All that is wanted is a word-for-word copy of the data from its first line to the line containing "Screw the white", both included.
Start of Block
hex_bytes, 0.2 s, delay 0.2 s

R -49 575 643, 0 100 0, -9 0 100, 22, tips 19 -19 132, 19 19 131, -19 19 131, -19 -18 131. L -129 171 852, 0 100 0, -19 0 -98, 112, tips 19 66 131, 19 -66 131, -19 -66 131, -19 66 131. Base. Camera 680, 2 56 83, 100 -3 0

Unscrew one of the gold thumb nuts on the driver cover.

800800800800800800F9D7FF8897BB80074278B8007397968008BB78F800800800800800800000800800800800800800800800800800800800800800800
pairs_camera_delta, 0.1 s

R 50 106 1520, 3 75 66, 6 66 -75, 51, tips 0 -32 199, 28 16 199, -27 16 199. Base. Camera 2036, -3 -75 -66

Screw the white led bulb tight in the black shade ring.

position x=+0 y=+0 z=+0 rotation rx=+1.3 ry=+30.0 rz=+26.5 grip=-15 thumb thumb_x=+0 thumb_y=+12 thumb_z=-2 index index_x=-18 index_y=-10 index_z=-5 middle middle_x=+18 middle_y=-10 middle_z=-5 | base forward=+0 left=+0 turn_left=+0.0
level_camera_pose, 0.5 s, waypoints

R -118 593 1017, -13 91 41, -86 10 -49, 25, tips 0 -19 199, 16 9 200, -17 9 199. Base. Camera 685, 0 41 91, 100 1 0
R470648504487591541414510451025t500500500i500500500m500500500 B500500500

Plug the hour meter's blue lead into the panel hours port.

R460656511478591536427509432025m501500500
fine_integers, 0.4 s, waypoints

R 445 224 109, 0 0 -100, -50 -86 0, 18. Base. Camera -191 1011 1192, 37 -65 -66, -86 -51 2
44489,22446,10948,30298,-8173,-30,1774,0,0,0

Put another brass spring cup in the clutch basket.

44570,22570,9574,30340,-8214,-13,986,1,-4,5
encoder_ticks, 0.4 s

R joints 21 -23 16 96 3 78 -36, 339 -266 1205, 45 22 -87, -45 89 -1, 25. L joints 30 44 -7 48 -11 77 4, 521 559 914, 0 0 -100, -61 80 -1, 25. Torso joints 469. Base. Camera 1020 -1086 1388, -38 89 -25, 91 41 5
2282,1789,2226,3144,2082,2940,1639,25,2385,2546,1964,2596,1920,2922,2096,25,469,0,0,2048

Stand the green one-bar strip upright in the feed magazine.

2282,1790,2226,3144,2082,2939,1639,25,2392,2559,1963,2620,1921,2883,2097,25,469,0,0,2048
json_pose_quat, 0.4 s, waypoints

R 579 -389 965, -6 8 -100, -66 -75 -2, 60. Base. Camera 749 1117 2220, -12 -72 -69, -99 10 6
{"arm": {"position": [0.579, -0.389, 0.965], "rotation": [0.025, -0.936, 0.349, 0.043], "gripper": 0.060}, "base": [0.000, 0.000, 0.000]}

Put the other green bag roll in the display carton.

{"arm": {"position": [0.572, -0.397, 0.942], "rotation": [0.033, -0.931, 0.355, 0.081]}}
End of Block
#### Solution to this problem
hex_bytes, 0.2 s, delay 0.2 s

R -49 575 643, 0 100 0, -9 0 100, 22, tips 19 -19 132, 19 19 131, -19 19 131, -19 -18 131. L -129 171 852, 0 100 0, -19 0 -98, 112, tips 19 66 131, 19 -66 131, -19 -66 131, -19 66 131. Base. Camera 680, 2 56 83, 100 -3 0

Unscrew one of the gold thumb nuts on the driver cover.

800800800800800800F9D7FF8897BB80074278B8007397968008BB78F800800800800800800000800800800800800800800800800800800800800800800
pairs_camera_delta, 0.1 s

R 50 106 1520, 3 75 66, 6 66 -75, 51, tips 0 -32 199, 28 16 199, -27 16 199. Base. Camera 2036, -3 -75 -66

Screw the white led bulb tight in the black shade ring.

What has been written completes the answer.